Intervista a Queen Furietta: Vita tra streaming e videogiochi
Intervista a Queen Furietta: Vita tra streaming e videogiochi
Qual è stato il gioco che ti ha “salvata” e in che modo ti ha aiutata a superare il tuo periodo difficile?
Il gioco che mi ha salvata? Non proprio il gioco ma tutto il contesto e ciò che si è creato
attorno ad un gioco, come amici, appuntamenti per giocare fino a tardi , e poi diverse
community fino ad arrivare alla creazione della mia community.
Vivevo una brutta depressione, quelle dal quale non vedi un ritorno. In ordine cronologico, avevo problemi di
mobbing sul lavoro con di mezzo avvocati, poi il lutto di mia madre e successivamente una convivenza con il mio ex fidanzato finita malissimo . Per me giocare a cod era come staccare da tutto per quanto tossico quel gioco possa essere. Ma almeno riusciva a distrarmi.
Come hai deciso di iniziare a streammare e cosa hai provato durante le tue prime live?
Ho iniziato a streammare per gioco con degli amici , ero in malattia a casa, dalla depressione
avevo sviluppato la paura di uscire di casa e di stare in mezzo alle persone. Streammare mi
ha aiutato a stare di nuovo in mezzo alla gente e mi sono abituata di nuovo a stare in
compagnia. Ho iniziato per gioco, ma non pensavo di raggiungere questi traguardi .
Sono molto felice di cosa sto costruendo e lo sto facnedo con tanto sacrificio e chi mi conosce sa
di cosa parlo .
Che ruolo ha avuto Cesare, il tuo bulldog francese, nel creare l’atmosfera unica delle tue dirette?
Cesare ha un ruolo importante nella mia vita e non solo nelle dirette, per molti sarà un cane
ma per me rimane mio figlio, appena mi collego con il pc lui ha la cuccia accanto alla mia
postazione game, rimane li fermo finchè non mi alzo, ormai tutte le persone che mi seguono
lo conoscono e i miei grafici mi hanno fatto le emote di cesare, ormai è lui il protagonista
delle mie live.
Com’è stato costruire una community: quali sono stati i momenti più belli e le sfide più difficili (haters inclusi)?
Ho costruito la QFaM a maggio quando sono uscita da una community che avevo creato con
un mio amico e avevo deciso di crearmene una tutta mia, 45 persone all’interno di quella
hanno deciso di seguirmi, erano le persone con il quale si era creato un grande legame, tra
queste c’è anche il mio moderatore, Luigi , il quale senza di lui sarei persa. Mi fido
parecchio di Luigi, è come se fosse un fratellino per me, mi ha dato la forza e il coraggio che
alcune volte mi mancava per continuare.
Adesso i QfaM sono sempre in crescita, siamo circa 70 e sono molto felice di aver creato un ambiente sano nonostante un regolamengo rigido ma pursempre sano dove le persone si sentono a casa. La mia community è varia, si gioca a tanti giochi non solo a cod, sono molto contenta che non ci si isoli solo ad un gioco ma a tanti altri .
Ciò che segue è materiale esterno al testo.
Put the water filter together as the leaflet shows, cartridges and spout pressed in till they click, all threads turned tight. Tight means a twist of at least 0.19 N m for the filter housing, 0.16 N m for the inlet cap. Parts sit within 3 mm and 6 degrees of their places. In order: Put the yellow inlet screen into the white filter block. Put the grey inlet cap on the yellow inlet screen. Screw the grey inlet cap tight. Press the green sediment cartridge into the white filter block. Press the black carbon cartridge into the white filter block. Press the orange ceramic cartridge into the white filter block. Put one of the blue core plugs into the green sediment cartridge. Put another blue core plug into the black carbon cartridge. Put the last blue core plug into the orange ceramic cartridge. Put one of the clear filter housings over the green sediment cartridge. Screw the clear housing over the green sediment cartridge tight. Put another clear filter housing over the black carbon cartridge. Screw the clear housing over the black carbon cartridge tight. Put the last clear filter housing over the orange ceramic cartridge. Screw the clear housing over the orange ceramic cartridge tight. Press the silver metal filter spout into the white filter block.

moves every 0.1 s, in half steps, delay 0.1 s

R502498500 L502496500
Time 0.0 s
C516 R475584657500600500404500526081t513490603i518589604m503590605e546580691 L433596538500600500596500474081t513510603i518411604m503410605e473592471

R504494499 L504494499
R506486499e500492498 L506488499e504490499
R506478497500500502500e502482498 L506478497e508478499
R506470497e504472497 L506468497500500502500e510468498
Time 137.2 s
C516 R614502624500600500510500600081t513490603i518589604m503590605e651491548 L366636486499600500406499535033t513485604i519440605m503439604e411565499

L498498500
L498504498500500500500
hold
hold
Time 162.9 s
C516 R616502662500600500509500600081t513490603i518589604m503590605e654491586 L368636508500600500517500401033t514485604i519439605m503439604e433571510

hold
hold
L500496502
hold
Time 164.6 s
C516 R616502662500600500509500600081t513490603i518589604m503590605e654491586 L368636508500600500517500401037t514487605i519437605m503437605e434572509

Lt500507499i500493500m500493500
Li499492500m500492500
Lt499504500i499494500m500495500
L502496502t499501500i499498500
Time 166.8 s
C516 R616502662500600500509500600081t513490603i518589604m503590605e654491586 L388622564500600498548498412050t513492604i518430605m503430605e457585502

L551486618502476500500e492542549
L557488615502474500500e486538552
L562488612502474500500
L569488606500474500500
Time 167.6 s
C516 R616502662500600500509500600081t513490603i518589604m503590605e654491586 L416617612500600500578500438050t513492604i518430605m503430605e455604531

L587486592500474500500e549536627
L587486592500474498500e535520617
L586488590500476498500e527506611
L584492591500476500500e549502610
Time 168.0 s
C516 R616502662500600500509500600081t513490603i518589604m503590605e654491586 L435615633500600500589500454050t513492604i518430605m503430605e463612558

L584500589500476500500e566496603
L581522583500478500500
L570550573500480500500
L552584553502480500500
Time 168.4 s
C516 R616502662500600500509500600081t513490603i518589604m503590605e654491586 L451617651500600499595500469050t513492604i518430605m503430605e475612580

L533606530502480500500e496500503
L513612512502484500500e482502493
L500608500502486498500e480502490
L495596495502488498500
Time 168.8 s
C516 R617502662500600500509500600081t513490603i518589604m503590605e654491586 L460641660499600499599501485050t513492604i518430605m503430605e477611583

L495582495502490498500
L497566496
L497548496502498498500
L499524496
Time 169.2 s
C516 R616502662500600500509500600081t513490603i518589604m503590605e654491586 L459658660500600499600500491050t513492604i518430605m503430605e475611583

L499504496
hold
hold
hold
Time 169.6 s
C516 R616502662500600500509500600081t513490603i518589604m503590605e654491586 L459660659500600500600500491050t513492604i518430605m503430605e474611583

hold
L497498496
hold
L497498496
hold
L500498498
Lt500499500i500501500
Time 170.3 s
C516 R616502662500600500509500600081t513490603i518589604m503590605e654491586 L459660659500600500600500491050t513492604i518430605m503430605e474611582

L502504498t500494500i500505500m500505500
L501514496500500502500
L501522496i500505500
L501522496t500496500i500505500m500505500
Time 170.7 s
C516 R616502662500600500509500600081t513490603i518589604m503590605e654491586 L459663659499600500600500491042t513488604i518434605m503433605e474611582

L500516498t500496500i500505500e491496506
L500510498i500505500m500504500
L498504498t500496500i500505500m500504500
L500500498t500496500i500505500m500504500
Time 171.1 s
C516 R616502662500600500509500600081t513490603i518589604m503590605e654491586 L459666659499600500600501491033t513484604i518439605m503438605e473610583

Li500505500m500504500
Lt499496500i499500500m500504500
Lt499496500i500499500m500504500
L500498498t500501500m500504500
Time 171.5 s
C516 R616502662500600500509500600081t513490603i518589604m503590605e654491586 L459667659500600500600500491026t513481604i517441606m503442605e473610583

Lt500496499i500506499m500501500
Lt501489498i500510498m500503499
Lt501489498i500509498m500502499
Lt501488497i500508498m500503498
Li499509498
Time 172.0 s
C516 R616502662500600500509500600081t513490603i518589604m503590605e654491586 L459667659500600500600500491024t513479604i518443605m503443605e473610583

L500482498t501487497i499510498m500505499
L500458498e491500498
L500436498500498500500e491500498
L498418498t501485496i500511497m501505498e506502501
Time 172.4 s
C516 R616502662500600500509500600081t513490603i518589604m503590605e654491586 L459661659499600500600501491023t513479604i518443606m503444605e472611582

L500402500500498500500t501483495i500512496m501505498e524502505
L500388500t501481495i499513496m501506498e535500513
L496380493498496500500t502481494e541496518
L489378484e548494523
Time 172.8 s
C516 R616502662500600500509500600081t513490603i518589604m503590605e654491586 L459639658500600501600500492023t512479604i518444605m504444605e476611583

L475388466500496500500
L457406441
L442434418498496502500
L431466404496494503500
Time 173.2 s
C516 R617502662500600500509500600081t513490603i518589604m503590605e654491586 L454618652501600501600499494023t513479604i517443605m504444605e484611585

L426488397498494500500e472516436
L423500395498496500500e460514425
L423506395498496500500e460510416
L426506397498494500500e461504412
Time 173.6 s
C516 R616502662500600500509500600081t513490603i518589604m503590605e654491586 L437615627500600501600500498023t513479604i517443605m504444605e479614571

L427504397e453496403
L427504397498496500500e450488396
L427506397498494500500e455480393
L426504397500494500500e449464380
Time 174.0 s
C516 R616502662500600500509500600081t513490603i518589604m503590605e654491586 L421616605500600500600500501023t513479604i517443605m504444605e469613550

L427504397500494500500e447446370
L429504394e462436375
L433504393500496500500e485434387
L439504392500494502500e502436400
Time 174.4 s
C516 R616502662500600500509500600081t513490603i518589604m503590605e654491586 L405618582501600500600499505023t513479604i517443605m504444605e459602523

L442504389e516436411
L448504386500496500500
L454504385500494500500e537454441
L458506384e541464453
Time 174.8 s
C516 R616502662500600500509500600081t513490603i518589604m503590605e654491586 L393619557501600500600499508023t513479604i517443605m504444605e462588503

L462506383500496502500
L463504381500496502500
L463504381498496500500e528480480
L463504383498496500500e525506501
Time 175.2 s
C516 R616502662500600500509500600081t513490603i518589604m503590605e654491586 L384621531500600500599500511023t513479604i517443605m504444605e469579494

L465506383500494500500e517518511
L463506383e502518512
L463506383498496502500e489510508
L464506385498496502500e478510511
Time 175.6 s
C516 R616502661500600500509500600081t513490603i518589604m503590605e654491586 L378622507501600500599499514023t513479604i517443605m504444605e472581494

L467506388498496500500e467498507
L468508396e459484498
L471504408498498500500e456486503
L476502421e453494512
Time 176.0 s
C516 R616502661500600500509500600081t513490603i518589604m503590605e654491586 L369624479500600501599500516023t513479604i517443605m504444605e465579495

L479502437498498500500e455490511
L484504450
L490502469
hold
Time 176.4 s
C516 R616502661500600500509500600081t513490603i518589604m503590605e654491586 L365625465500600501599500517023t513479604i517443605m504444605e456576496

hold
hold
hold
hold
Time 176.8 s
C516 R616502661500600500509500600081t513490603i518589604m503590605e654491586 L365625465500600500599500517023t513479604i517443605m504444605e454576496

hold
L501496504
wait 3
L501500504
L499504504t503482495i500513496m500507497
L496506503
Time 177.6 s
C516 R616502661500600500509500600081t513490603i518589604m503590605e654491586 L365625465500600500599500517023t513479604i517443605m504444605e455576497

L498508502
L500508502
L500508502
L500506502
È giusto così. I momenti più belli li sto vivendo ora, dove ho delle persone al quale ho dato compiti specifici e che hanno grande interesse a far crescere la community e tenerla un posto sicuro per tutte le persone che vogliono entrare, sono felice di aver trovato tante persone stupende e sono molto orgogliosa di ciò che abbiamo costruito insieme .
Argomento haters … mah … ci sono, mi divertono, non sono una che se la prende, credo che esistano tanti leoni da tastiera, spero che lo stesso coraggio che hanno queste persone dietro un pc lo applichino anche nella loro vita e nelle loro ambizioni.
Cosa consiglieresti a chi vorrebbe iniziare a streammare non solo per giocare, ma per ritrovare sé stesso?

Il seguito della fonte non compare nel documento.